Here is the code of the echo.py file that is imported in the notebook:

import numpy as np
import torch
import torch.nn.functional as F


def random_indices(n, d):
    # Generates a 1D tensor of random integers from 0 to n-1, with total n*d elements.
    return torch.randint(low=0, high=n, size=(n * d,), dtype=torch.int32)


def gather_nd_reshape(t, indices):
    # Get the shape of the input tensor t
    t_shape = t.shape

    # Convert the indices tensor to long type
    indices = indices.long()

    # Calculate the flat indices based on the provided indices tensor
    strides = torch.tensor(
        [np.prod(t_shape[i + 1 :]) for i in range(len(t_shape) - 1)] + [1]
    )
    flat_indices = (indices * strides[-indices.shape[-1] :]).sum(dim=-1)

    # Gather the values from the flattened tensor
    gathered = t.view(-1)[flat_indices]

    return gathered


def indices_without_replacement(batch_size, d_max=-1, replace=False, pop=True):
    if d_max < 0:
        d_max = batch_size + d_max

    inds = torch.empty((0, d_max, 2), dtype=torch.long)
    for i in range(batch_size):
        batch_range = torch.arange(batch_size)
        if pop:
            batch_range = batch_range[batch_range != i]
        shuffled_indices = torch.randperm(batch_range.size(0))[:d_max]
        dmax_range = torch.arange(d_max)

        dmax_enumerated = torch.stack(
            (dmax_range, batch_range[shuffled_indices]), dim=1
        )
        inds = torch.cat((inds, dmax_enumerated.unsqueeze(0)), dim=0)


def permute_neighbor_indices(batch_size, d_max=-1, replace=False, pop=True):
    if d_max < 0:
        d_max = batch_size + d_max

    inds = []
    for i in range(batch_size):
        if pop:
            # Exclude the current sample if pop is True
            sub_batch = torch.cat((torch.arange(i), torch.arange(i + 1, batch_size)))
        else:
            sub_batch = torch.arange(batch_size)

        if replace:
            # Select d_max elements with replacement
            selected_indices = torch.multinomial(
                torch.ones(sub_batch.shape), num_samples=d_max, replacement=True
            )
            selected_indices = sub_batch[selected_indices]
        else:
            # Shuffle the sub_batch and select the first d_max elements
            selected_indices = sub_batch[torch.randperm(sub_batch.shape[0])[:d_max]]
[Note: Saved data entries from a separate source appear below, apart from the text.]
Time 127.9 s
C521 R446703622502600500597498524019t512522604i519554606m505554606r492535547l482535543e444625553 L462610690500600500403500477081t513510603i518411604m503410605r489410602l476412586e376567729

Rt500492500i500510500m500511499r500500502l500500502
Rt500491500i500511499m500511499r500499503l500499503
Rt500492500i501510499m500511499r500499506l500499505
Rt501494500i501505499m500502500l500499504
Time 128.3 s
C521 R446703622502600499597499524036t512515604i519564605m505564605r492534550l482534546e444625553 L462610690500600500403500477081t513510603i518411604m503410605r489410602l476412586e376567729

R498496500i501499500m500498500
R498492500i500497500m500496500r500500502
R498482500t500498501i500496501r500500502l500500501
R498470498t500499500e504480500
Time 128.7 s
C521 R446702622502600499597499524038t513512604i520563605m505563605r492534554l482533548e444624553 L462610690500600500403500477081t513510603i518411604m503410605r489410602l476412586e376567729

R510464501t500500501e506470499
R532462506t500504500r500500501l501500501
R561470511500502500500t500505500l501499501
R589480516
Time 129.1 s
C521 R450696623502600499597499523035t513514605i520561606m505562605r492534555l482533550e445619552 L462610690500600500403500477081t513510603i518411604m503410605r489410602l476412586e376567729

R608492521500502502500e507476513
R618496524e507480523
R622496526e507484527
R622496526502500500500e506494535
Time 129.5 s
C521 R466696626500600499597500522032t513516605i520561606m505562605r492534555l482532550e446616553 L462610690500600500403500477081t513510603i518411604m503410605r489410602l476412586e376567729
        # Pair each selected index with its position in the batch
        dmax_range = torch.arange(d_max)
        dmax_enumerated = torch.stack((dmax_range, selected_indices), dim=1)
        inds.append(dmax_enumerated)

    # Stack the indices from all batches into a single tensor
    inds_tensor = torch.stack(inds, dim=0)
    return inds_tensor


def echo_sample(
    inputs,
    clip=None,
    d_max=100,
    batch_size=100,
    multiplicative=False,
    echo_mc=False,
    replace=False,
    fx_clip=None,
    plus_sx=True,
    calc_log=True,
    set_batch=True,
    return_noise=False,
):
    if isinstance(inputs, list):
        fx = inputs[0]
        sx = inputs[1]
    else:
        fx = inputs
        sx = None

    if clip is None:
        max_fx = fx_clip if fx_clip is not None else 1.0
        clip = (2 ** (-23) / max_fx) ** (1.0 / d_max)

    clip = torch.tensor(clip, dtype=fx.dtype, device=fx.device)

    if fx_clip is not None:
        fx = torch.clamp(fx, -fx_clip, fx_clip)

    if sx is not None:
        if not calc_log:
            sx = clip * sx
            sx = torch.where(
                torch.abs(sx) < torch.finfo(sx.dtype).eps,
                torch.sign(sx) * torch.finfo(sx.dtype).eps,
                sx,
            )
        else:
            sx = torch.log(clip) + (-sx if not plus_sx else sx)
    else:
        sx = torch.zeros_like(fx)

    if echo_mc:
        fx = fx - fx.mean(dim=0, keepdim=True)

    if replace:
        sx = sx.view(sx.size(0), -1) if len(sx.shape) > 2 else sx
        fx = fx.view(fx.size(0), -1) if len(fx.shape) > 2 else fx

        inds = torch.randint(
            0, batch_size, (batch_size * d_max,), dtype=torch.long, device=fx.device
        )
        inds = inds.view(-1, 1)

        select_sx = gather_nd_reshape(sx, inds).view(batch_size, d_max, -1)
        select_fx = gather_nd_reshape(fx, inds).view(batch_size, d_max)

        if len(sx.shape) > 2:
            select_sx = select_sx.unsqueeze(2).unsqueeze(2)
            sx = sx.unsqueeze(1).unsqueeze(1)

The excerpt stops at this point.